Fiche de révision : Les enjeux de la politique économique européenne

Plan du Cours

  1. Objectifs de la politique de concurrence
  2. Pratiques anticoncurrentielles et sanctions
  3. Limites de la politique de concurrence
  4. Avantages et inconvénients de l'euro
  5. Politique monétaire de la BCE
  6. Politique budgétaire de l’UE
  7. Divergences économiques dans la zone euro

1. Objectifs de la politique de concurrence

Notions clés & Définitions

  • Concurrence libre et non faussée : La volonté d’instaurer un marché où les entreprises peuvent rivaliser sans entraves ni pratiques déloyales, afin de favoriser un environnement économique sain. La concurrence doit être légale, c’est-à-dire respecter le cadre juridique en vigueur, et exister sans distorsions artificielles ou anticoncurrentielles.

  • Compétitivité : La capacité des entreprises à faire face à la concurrence sur le marché, notamment par l’innovation, la baisse des coûts et la diversification de l’offre. Elle contribue à améliorer la performance globale et à renforcer la position des acteurs européens.

  • Innovation : La recherche et le développement de nouvelles idées, produits ou procédés, qui permettent d’accroître la compétitivité des entreprises et d’améliorer l’offre aux consommateurs.

  • Cadre juridique européen : L’ensemble des règles et règlements établis par l’Union européenne pour encadrer la politique de la concurrence, garantissant un marché équitable et dynamique.

  • Compétence exclusive de la Commission européenne : La capacité unique de cette institution à enquêter sur les pratiques anticoncurrentielles et à sanctionner les entreprises qui enfreignent les règles du marché unique.

Points essentiels

La politique européenne de la concurrence vise à instaurer une concurrence libre et non faussée pour renforcer la compétitivité des entreprises. Elle encourage l’innovation, la réduction des coûts et la diversification de l’offre, ce qui profite aux consommateurs. La Commission européenne détient une compétence exclusive pour intervenir dans ce domaine, pouvant enquêter et sanctionner les pratiques illégales ou déloyales afin de préserver un marché unique équitable et dynamique.

À retenir

La politique de concurrence européenne, en garantissant un marché libre et non faussé, constitue un pilier juridique essentiel pour assurer la compétitivité, l’innovation et un environnement économique équitable au sein du marché unique.
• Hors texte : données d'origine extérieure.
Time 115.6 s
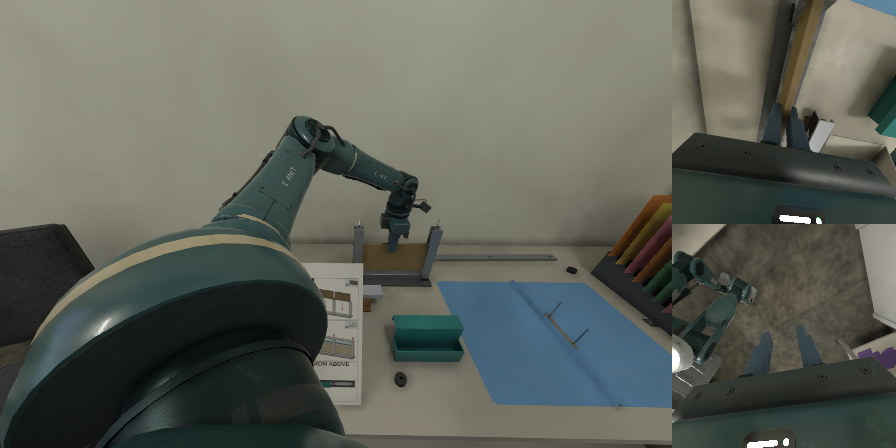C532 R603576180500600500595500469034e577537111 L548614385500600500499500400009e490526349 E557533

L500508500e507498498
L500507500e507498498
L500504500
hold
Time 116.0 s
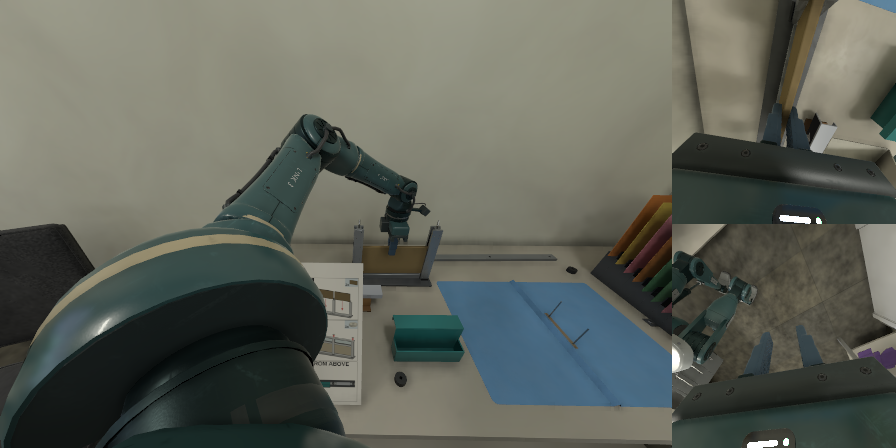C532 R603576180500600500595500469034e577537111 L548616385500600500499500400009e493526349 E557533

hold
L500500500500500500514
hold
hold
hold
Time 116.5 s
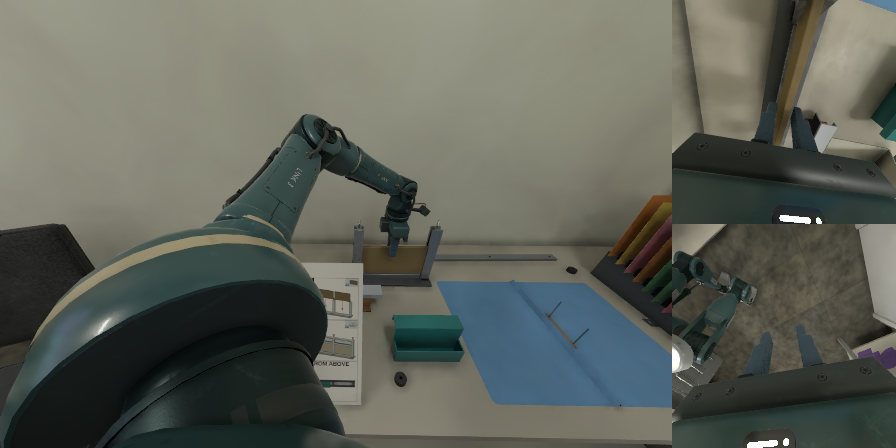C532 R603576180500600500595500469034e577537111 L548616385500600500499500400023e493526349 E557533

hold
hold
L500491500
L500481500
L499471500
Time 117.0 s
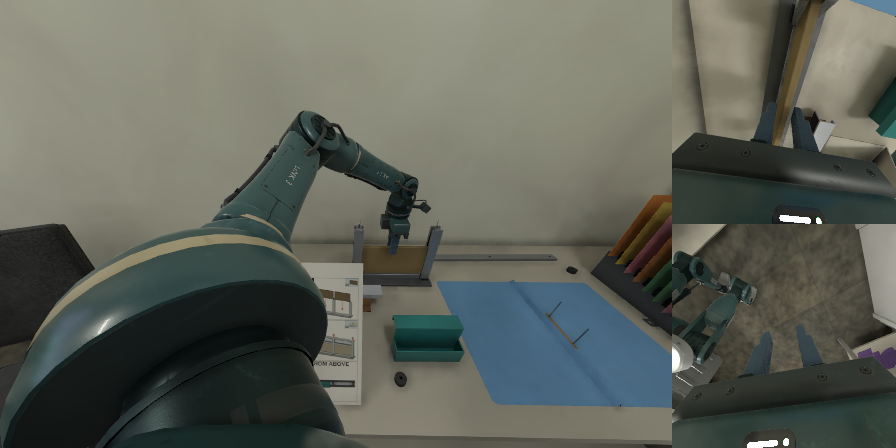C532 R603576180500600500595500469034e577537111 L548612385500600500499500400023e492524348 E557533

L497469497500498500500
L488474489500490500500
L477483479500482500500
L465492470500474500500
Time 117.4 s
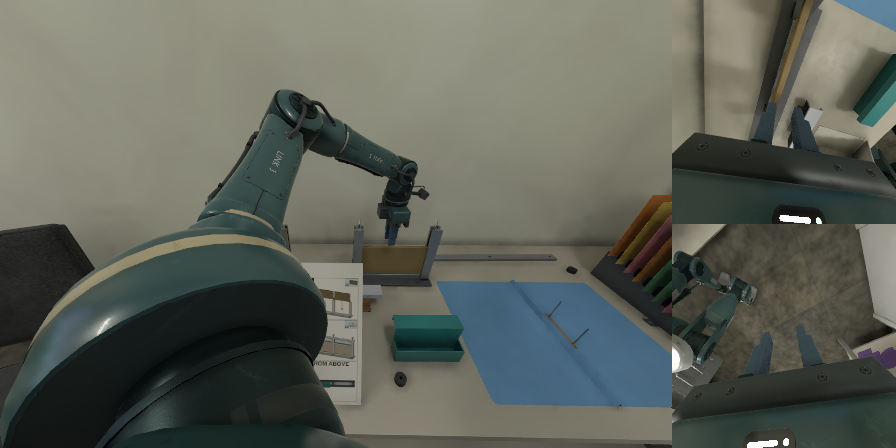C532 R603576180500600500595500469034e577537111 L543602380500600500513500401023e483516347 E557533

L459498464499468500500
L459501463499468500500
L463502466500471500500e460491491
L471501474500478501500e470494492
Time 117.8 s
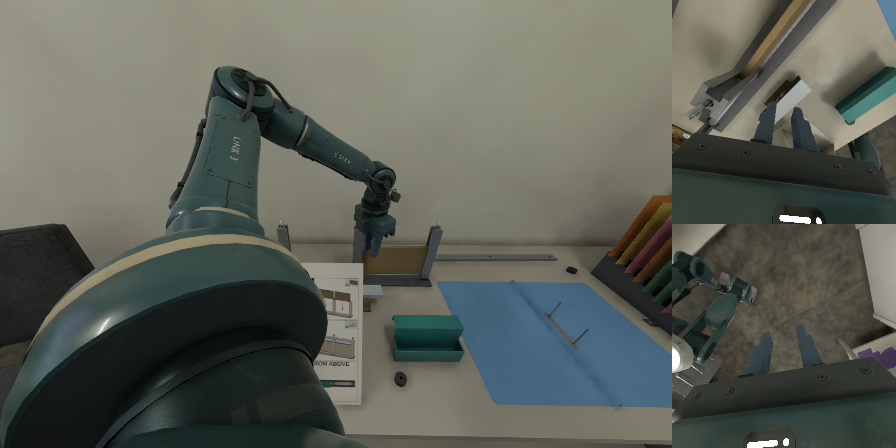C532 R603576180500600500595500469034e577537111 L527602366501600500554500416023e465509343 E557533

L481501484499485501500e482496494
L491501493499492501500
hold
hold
2. Pratiques anticoncurrentielles et sanctions

Notions clés & Définitions

Ententes ou cartels
AUTEUR (date) : Accord entre entreprises visant à fixer les prix ou à limiter la production, faussant la concurrence. La Commission interdit et sanctionne ces pratiques.

Abus de position dominante
AUTEUR (date) : Situation où une entreprise, en raison de sa position de force sur le marché, impose des conditions de vente déloyales ou limite la concurrence, ce qui peut fausser le fonctionnement du marché.

Fusion-acquisition
AUTEUR (date) : Opération par laquelle deux entreprises ou plus se regroupent pour former une seule entité. La Commission peut s’y opposer si la fusion porte atteinte à la concurrence en créant ou renforçant une position dominante susceptible d’être abusive.

Aides d’État
AUTEUR (date) : Subventions ou avantages financiers accordés par les États ou collectivités territoriales à certaines entreprises, qui peuvent fausser la concurrence. Leur attribution est interdite sauf exceptions.
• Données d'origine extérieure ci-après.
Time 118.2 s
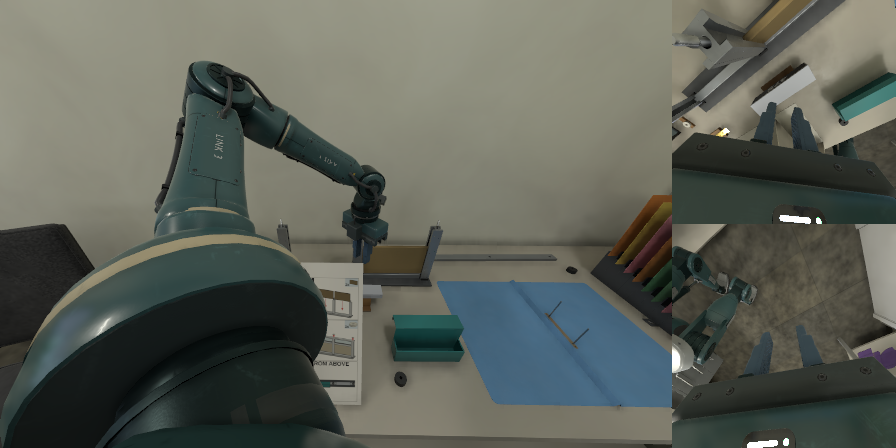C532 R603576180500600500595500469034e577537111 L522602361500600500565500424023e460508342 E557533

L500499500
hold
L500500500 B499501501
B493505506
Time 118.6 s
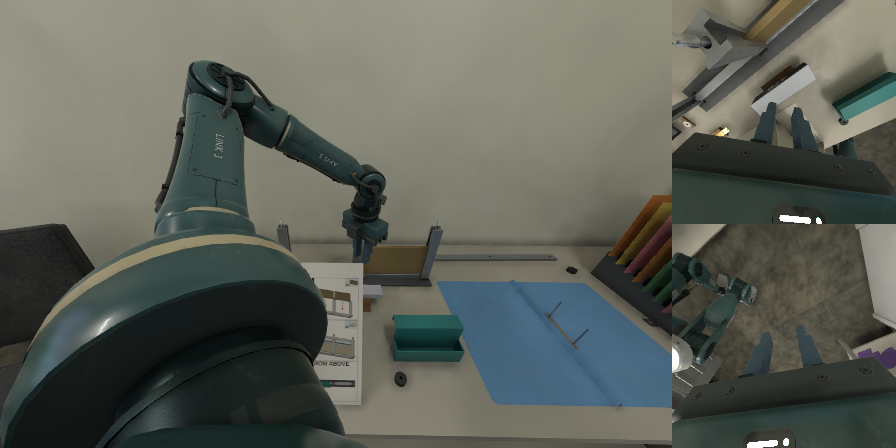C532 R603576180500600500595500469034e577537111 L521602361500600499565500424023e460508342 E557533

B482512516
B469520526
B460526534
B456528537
Libéralisation des monopoles publics
AUTEUR (date) : Processus d’ouverture à la concurrence des secteurs auparavant monopolisés par des entreprises publiques, notamment dans les domaines du transport, de l’énergie, des télécommunications, pour favoriser la concurrence.

Points essentiels

La Commission interdit et sanctionne les ententes ou cartels entre entreprises, notamment celles portant sur le niveau des prix ou des quantités, car elles faussent la concurrence. Elle intervient également contre les abus de position dominante, qui peuvent imposer des conditions de vente déloyales. En matière de fusion-acquisition, la Commission peut s’opposer à des opérations à l’échelle européenne si celles-ci créent ou renforcent une position de marché susceptible de conduire à un abus ou à une distorsion de la concurrence.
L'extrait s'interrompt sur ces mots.